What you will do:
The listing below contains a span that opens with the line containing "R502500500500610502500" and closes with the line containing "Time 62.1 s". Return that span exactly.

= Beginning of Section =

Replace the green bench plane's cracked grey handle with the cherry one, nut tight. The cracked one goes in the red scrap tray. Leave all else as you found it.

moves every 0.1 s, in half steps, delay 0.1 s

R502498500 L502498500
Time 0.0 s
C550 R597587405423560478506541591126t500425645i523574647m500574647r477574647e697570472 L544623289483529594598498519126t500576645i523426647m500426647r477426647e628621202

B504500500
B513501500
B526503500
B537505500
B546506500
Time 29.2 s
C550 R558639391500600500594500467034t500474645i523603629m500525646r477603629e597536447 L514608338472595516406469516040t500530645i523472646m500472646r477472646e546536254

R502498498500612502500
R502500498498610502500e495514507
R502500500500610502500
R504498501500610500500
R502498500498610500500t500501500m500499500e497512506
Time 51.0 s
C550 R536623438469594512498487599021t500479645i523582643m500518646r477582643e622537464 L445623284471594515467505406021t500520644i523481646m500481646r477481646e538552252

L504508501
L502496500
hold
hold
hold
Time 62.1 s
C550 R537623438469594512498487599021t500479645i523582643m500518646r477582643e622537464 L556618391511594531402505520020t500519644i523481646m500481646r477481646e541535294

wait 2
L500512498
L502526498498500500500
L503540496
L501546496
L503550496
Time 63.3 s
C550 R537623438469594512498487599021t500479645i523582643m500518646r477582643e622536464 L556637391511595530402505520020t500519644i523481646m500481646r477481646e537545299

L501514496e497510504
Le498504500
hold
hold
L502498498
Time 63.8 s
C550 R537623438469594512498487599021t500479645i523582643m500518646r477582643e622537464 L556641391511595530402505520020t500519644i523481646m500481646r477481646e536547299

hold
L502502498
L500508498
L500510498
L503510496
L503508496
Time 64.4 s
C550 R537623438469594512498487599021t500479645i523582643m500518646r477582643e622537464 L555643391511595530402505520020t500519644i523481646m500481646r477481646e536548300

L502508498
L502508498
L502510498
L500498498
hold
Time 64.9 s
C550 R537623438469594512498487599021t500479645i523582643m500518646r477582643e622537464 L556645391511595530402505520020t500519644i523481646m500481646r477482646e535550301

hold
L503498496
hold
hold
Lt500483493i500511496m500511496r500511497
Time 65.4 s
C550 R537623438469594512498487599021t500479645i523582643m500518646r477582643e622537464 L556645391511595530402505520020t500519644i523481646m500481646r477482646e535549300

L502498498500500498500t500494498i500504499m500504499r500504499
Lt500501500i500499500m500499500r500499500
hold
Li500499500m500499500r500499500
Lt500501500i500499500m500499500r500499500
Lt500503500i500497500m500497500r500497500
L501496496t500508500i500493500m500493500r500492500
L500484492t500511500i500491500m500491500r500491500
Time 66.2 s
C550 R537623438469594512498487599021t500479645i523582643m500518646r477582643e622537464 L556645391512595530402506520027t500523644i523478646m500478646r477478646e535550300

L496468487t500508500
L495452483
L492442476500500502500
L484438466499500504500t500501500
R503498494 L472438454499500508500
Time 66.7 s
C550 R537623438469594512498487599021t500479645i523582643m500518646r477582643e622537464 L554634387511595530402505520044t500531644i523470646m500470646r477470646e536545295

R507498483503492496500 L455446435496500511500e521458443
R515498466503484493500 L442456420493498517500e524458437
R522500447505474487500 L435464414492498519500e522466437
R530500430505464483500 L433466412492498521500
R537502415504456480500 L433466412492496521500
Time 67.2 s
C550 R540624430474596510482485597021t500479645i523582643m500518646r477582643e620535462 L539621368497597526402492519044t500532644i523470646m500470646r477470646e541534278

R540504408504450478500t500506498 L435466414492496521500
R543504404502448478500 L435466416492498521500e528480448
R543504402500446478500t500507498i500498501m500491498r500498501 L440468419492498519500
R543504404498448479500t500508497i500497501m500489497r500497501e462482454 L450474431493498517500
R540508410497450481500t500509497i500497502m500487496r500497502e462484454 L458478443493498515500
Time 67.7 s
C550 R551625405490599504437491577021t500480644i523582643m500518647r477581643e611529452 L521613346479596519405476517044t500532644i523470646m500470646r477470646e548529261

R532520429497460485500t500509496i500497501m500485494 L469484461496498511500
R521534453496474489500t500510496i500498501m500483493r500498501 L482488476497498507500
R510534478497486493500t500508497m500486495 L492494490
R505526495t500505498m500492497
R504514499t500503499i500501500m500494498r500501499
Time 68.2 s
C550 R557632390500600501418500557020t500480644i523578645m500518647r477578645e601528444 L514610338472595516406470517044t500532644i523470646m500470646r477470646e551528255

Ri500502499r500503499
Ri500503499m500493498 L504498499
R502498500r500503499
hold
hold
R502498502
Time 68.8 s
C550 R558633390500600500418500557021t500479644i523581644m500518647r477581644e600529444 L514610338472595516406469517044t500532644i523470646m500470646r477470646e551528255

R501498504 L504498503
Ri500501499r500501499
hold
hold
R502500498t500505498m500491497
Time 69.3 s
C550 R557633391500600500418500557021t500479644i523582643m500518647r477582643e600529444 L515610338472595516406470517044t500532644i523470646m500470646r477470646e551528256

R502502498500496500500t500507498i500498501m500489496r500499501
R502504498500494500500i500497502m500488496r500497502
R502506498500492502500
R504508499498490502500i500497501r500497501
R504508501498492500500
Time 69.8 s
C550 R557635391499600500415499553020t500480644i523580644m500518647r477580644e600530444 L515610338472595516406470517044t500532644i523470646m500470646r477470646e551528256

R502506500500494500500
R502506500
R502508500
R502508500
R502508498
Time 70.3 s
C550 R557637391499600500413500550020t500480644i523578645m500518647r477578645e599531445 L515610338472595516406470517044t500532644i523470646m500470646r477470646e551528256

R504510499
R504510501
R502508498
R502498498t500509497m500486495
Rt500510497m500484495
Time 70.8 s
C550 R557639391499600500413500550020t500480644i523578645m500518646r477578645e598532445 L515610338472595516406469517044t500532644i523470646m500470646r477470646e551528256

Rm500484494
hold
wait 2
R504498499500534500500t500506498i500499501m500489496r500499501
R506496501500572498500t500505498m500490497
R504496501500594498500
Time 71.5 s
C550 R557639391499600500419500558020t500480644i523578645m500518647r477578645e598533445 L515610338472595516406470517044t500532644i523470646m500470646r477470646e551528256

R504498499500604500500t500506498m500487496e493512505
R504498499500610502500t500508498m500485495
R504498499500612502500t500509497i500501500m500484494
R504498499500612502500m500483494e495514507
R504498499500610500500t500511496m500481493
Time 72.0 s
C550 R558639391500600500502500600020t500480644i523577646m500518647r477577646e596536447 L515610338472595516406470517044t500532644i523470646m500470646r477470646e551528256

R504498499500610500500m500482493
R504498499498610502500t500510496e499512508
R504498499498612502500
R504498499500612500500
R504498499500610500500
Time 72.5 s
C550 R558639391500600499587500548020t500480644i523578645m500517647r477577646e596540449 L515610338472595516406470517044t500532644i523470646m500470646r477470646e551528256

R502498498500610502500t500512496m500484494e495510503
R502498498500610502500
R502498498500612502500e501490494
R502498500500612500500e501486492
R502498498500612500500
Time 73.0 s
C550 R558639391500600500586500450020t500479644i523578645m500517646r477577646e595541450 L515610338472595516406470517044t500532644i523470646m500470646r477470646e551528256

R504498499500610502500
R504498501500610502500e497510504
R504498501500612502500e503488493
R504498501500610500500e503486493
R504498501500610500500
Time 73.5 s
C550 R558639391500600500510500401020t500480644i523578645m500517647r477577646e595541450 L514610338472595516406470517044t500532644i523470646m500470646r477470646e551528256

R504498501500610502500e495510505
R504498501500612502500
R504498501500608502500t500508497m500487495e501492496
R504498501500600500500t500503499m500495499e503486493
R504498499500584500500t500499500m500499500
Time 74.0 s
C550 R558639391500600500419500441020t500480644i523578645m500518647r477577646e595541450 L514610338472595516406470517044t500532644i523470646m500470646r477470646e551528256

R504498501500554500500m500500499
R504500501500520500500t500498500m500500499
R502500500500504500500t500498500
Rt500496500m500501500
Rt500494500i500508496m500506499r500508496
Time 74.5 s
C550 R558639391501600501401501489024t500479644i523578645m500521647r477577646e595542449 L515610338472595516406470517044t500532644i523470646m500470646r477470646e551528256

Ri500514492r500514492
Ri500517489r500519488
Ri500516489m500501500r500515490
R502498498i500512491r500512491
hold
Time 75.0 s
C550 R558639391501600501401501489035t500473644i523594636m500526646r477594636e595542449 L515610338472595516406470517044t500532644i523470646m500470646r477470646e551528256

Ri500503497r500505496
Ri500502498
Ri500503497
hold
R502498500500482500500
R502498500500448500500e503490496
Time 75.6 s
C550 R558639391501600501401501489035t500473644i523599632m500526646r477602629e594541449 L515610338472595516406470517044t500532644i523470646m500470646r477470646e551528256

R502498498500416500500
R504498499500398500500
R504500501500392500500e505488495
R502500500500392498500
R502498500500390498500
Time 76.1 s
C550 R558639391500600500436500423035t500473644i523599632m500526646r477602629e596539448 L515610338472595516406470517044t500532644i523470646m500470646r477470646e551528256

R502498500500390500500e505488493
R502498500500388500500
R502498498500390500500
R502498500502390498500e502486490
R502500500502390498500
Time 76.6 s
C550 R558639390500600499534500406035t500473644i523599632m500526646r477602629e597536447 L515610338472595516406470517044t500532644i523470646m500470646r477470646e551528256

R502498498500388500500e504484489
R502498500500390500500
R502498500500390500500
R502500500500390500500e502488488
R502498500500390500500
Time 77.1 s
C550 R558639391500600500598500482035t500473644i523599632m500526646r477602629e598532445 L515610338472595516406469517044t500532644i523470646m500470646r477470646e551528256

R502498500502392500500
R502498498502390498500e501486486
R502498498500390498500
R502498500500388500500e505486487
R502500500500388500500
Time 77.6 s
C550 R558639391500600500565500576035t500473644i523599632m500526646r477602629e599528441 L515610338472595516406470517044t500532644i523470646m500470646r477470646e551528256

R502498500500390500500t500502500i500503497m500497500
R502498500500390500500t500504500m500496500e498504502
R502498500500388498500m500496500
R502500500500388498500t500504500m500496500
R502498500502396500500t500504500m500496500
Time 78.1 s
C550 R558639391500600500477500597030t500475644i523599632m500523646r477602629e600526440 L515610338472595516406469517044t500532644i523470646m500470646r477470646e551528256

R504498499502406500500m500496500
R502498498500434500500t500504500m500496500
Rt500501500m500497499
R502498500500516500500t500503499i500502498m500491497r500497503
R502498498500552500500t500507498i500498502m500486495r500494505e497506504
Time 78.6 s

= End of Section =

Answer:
R502500500500610502500
R504498501500610500500
R502498500498610500500t500501500m500499500e497512506
Time 51.0 s
C550 R536623438469594512498487599021t500479645i523582643m500518646r477582643e622537464 L445623284471594515467505406021t500520644i523481646m500481646r477481646e538552252

L504508501
L502496500
hold
hold
hold
Time 62.1 s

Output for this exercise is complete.